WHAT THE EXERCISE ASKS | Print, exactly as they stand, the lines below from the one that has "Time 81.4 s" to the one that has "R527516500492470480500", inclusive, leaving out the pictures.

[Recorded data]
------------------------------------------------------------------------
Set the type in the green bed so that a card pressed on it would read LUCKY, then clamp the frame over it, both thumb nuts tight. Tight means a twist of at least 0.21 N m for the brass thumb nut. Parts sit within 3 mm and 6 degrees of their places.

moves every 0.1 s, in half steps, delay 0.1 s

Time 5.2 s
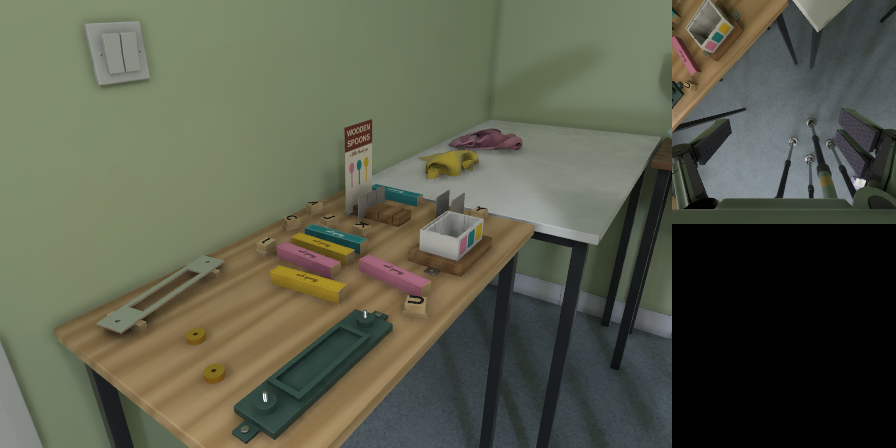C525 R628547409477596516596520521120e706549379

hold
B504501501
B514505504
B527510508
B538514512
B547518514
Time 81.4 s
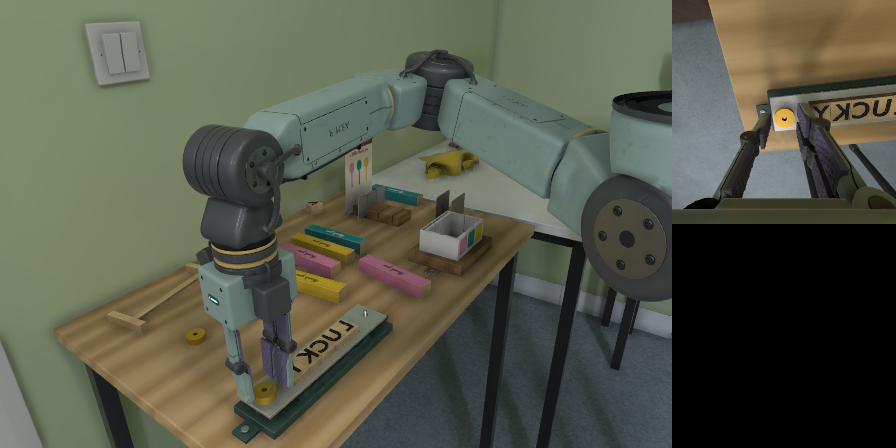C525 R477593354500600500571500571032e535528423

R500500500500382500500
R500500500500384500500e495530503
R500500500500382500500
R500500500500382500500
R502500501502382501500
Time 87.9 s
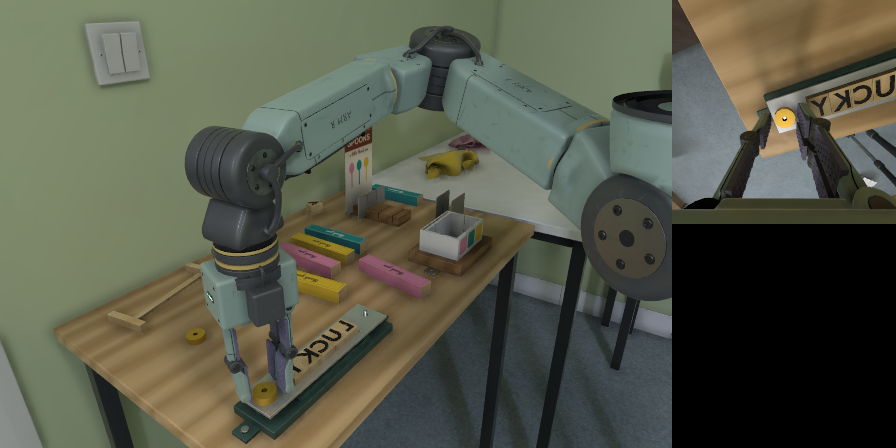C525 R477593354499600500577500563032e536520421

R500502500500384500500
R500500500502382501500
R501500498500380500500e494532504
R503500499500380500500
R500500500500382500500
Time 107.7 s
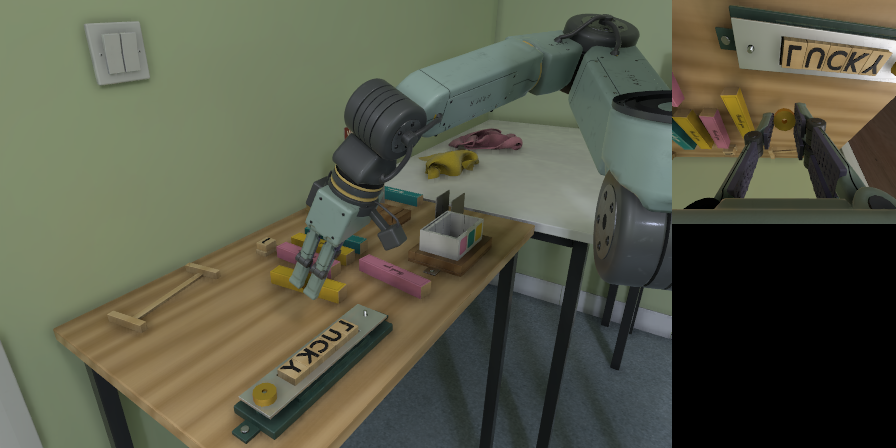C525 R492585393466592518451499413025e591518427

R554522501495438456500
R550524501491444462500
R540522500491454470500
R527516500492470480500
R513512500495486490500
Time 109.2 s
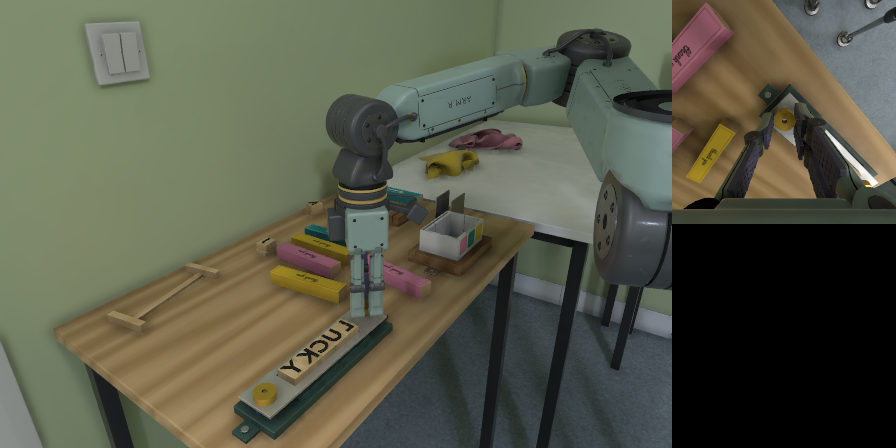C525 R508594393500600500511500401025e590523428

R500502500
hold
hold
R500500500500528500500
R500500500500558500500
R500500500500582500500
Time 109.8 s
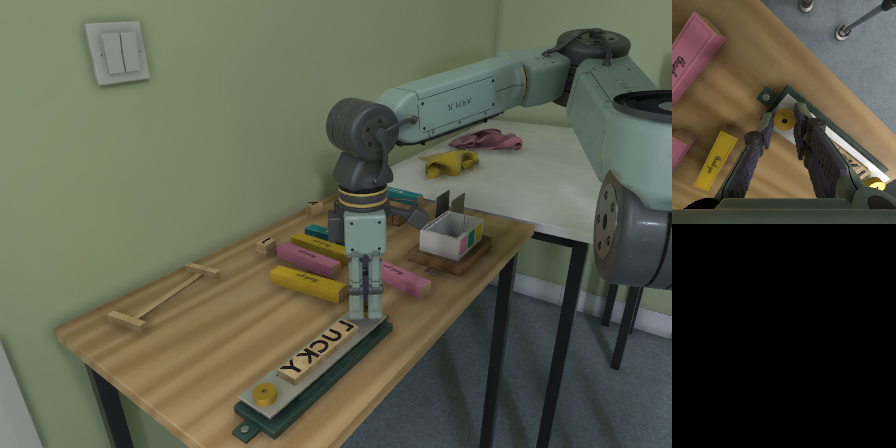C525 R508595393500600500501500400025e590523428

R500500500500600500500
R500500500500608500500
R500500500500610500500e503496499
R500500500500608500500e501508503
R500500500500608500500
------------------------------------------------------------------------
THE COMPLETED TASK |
Time 81.4 s
C525 R477593354500600500571500571032e535528423

R500500500500382500500
R500500500500384500500e495530503
R500500500500382500500
R500500500500382500500
R502500501502382501500
Time 87.9 s
C525 R477593354499600500577500563032e536520421

R500502500500384500500
R500500500502382501500
R501500498500380500500e494532504
R503500499500380500500
R500500500500382500500
Time 107.7 s
C525 R492585393466592518451499413025e591518427

R554522501495438456500
R550524501491444462500
R540522500491454470500
R527516500492470480500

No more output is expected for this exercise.